This is the scenario:
Packets arrive to a router according to a Poisson process with rate $\lambda$ and, indipendently from any other system variable, they are trasmitted to link 1, with capacity $C_1$, with probability $p_1$, or to link 2, with capacity $C_2$, with probability $p_2 = 1 - p_1$. Packets lengths are r.v. i.i.d. with negative exponential distribution and mean value $L$.
We adopt all the hypothesis to model the router like this:
We have $K = 10$. Suppose that at some point of time we have 9 packets in the router, and that link 1 is idle.

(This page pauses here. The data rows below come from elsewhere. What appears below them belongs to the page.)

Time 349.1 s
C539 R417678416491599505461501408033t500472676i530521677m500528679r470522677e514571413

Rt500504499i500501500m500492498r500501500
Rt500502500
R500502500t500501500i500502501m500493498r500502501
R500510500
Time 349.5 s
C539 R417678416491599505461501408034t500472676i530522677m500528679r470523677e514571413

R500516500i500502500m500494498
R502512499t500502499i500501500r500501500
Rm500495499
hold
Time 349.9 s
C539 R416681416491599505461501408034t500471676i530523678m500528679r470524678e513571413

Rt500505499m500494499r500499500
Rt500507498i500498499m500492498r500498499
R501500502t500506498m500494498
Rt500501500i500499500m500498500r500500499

Question: What is the probability that the current trasmission ends before a new packet arrives?
I tried to answer in this way: We can say that the queueing system 1 is empty, because link 1 is idle, so this 9 packets are all in the queueing system 2 (1 in service and 8 in the queue). Due to the memoryless propriety of Poisson processes, at any time instant we observe the system, the probability that a transmission ends is still negative exponentially distributed, with average transmission time equal to $\bar x_2 = L/C_2$ seconds.
The probability that the current transmission ends before a new packet arrives can be thinked as the probability that 0 packets arrives in $\bar x_2$ seconds, i.e.:
$P[0$ packets in $\bar x_2$ seconds$] = e^{-\lambda t}(\lambda t)^k/ k!$, substituting $t = \bar x_2$ and $k=0$.
Do you think is correct? The information that I have 9 packets in the system is needless, right? Thank you all.